Mugs just sat back and woofed at her.
“That sounded a little too much like a yes,” she said.
Just then the phone rang, and she looked at the number and groaned. “I’m not talking to you, Zachary.” But the phon
e rang and rang. She waited until the voicemail kicked in, then listened to his message. It was the same as before. He really wanted the emerald for his wife. It was the perfect match and nothing less was good enough. She appreciated the fact that he wanted it, but how could she sell something she didn’t feel was hers to sell?
The thought of getting ten thousand dollars for an emerald was great, but that wasn’t the point. The point was, she’d been asked to figure out who the jewels belonged to and to return them to their rightful owner.
A part of her said they belonged to Aretha, but Doreen still wasn’t sure about that. If Aretha had anything to do with any of the mishaps that had befallen her, then Doreen wouldn’t give that money over to her, or the jewels for that matter.

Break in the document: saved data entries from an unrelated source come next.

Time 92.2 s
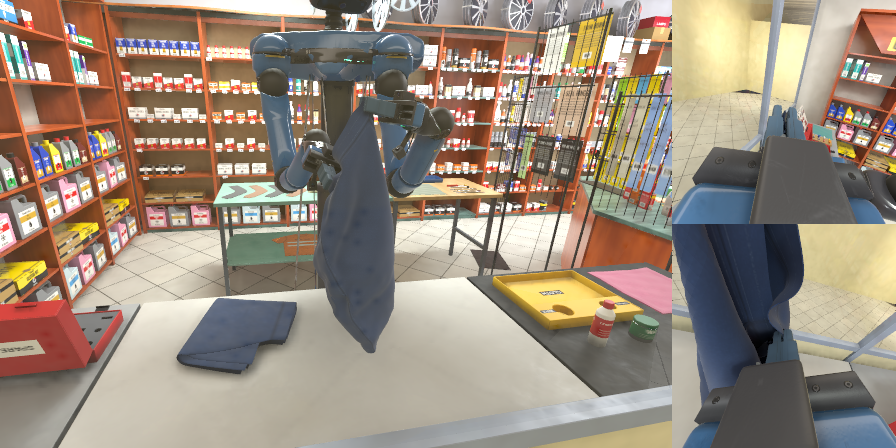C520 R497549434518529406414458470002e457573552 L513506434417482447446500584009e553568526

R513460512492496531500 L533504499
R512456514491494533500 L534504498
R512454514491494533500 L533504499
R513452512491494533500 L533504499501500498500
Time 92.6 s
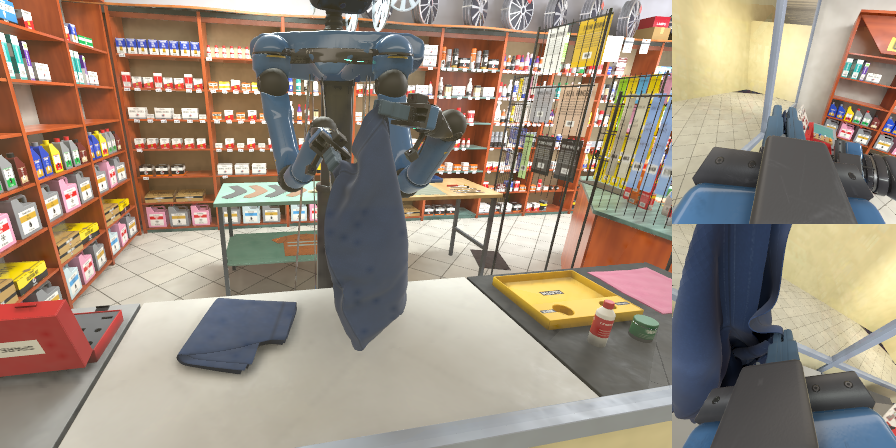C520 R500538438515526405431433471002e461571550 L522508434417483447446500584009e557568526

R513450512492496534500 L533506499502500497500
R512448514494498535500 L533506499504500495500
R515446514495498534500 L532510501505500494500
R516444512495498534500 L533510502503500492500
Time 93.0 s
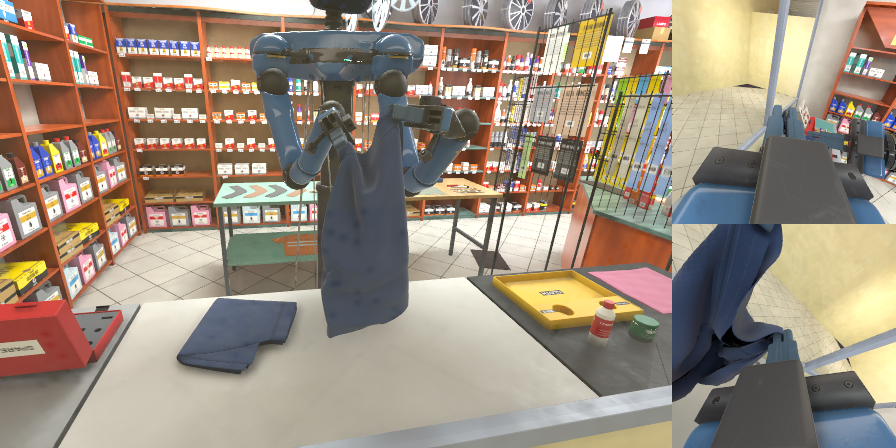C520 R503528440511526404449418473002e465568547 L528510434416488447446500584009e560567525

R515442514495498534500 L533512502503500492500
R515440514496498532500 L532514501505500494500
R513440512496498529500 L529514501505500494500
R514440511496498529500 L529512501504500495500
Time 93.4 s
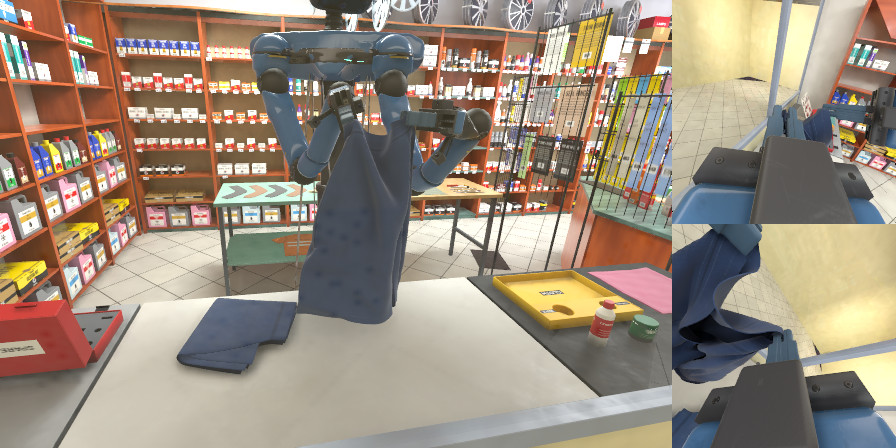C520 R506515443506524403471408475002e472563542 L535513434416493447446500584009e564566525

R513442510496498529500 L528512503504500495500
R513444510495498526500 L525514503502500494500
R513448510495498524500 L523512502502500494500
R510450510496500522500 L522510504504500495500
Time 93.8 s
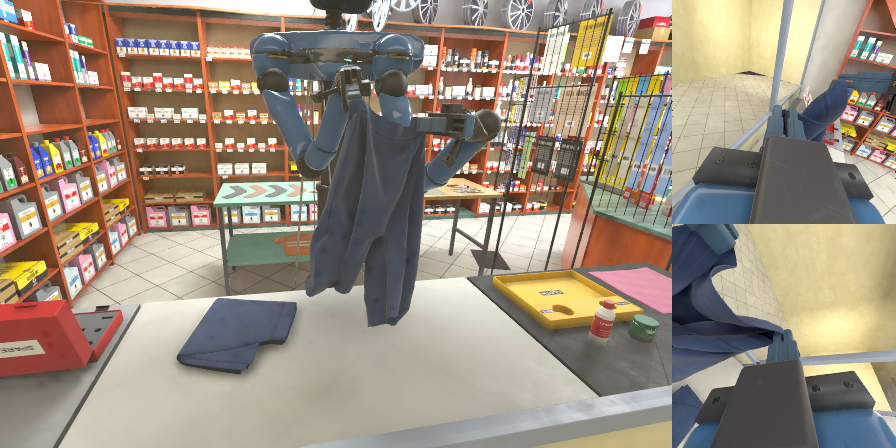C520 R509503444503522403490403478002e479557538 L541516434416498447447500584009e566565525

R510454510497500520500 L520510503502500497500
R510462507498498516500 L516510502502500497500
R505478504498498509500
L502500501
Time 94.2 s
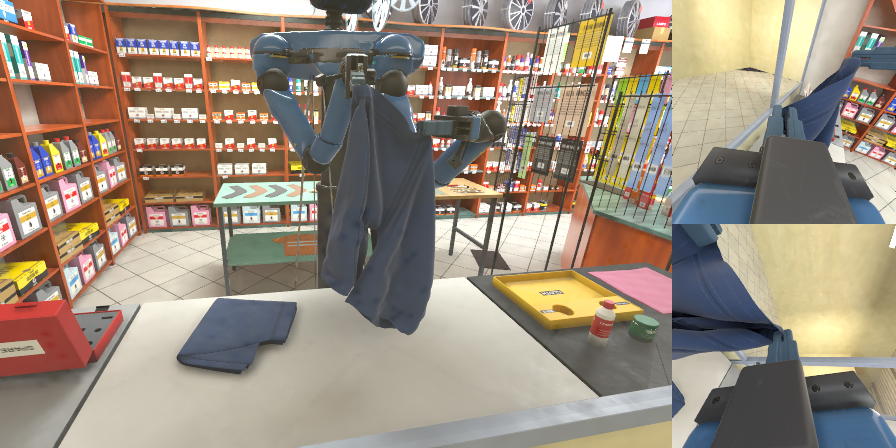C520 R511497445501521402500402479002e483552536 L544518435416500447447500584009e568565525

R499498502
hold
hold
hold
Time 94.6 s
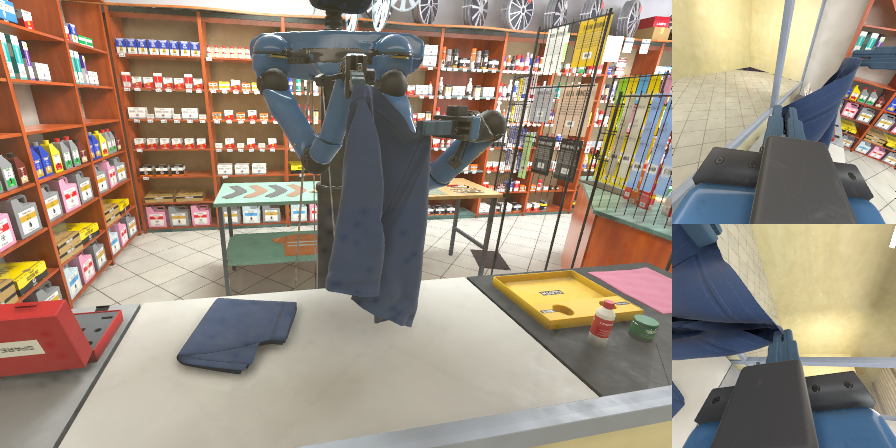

Now Doreen was really out of sorts. Just as she got up to walk out to the garden and do something, her phone rang again. It was Zachary again. She hit Talk and then End Call, so she cut him off. She didn’t want to deal with him right now. When it rang again, she went to do the same thing, but, recognizing another number, she answered it.
“I do know an Abelman,” the snippy woman said.
“Good,” Doreen said, letting out a long breath slowly. She walked back to the table. “Who is it?”
Silence.
“Is there a problem with telling me who it is?”
“Maybe,” she said.
“Did she ever marry?”
“Yes.”
Feeling like she was pulling teeth to get answers, Doreen took several calming breaths. “Is there anything you can tell me about her?”
“She lives in Kelowna.”
“Okay, that’s helpful,” Doreen said, making a note. “Do you know what her last name is? Or did she have any children? Anything?”